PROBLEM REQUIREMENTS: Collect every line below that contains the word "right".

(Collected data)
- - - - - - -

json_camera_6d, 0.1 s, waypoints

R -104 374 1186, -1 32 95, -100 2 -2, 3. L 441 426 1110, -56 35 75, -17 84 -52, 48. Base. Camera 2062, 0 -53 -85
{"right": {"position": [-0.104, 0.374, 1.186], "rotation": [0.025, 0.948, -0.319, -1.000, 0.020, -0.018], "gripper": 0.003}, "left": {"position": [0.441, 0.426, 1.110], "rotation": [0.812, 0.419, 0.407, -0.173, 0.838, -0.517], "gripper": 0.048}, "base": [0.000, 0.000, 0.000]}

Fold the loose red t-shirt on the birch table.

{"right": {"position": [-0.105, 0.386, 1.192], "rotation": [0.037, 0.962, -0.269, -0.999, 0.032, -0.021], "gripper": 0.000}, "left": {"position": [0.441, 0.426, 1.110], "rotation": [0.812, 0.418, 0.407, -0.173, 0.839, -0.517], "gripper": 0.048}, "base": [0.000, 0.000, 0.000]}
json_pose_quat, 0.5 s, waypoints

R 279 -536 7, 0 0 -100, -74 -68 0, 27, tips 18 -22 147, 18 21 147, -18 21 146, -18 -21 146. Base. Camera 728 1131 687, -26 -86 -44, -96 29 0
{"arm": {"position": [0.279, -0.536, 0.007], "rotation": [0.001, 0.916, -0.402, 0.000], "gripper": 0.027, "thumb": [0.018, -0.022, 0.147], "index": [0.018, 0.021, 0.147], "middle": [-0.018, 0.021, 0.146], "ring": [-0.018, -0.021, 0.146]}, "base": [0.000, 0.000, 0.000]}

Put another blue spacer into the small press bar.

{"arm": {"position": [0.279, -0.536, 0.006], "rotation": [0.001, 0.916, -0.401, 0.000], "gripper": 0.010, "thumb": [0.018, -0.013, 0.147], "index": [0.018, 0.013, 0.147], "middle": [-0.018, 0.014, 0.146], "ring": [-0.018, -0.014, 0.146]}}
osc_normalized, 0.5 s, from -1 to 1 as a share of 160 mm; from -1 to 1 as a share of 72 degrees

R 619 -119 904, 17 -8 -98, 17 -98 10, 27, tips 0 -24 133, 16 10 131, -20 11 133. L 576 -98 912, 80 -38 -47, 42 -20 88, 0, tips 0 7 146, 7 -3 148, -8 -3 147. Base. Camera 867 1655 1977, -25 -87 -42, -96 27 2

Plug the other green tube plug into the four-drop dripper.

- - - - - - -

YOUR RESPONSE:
{"right": {"position": [-0.104, 0.374, 1.186], "rotation": [0.025, 0.948, -0.319, -1.000, 0.020, -0.018], "gripper": 0.003}, "left": {"position": [0.441, 0.426, 1.110], "rotation": [0.812, 0.419, 0.407, -0.173, 0.838, -0.517], "gripper": 0.048}, "base": [0.000, 0.000, 0.000]}
{"right": {"position": [-0.105, 0.386, 1.192], "rotation": [0.037, 0.962, -0.269, -0.999, 0.032, -0.021], "gripper": 0.000}, "left": {"position": [0.441, 0.426, 1.110], "rotation": [0.812, 0.418, 0.407, -0.173, 0.839, -0.517], "gripper": 0.048}, "base": [0.000, 0.000, 0.000]}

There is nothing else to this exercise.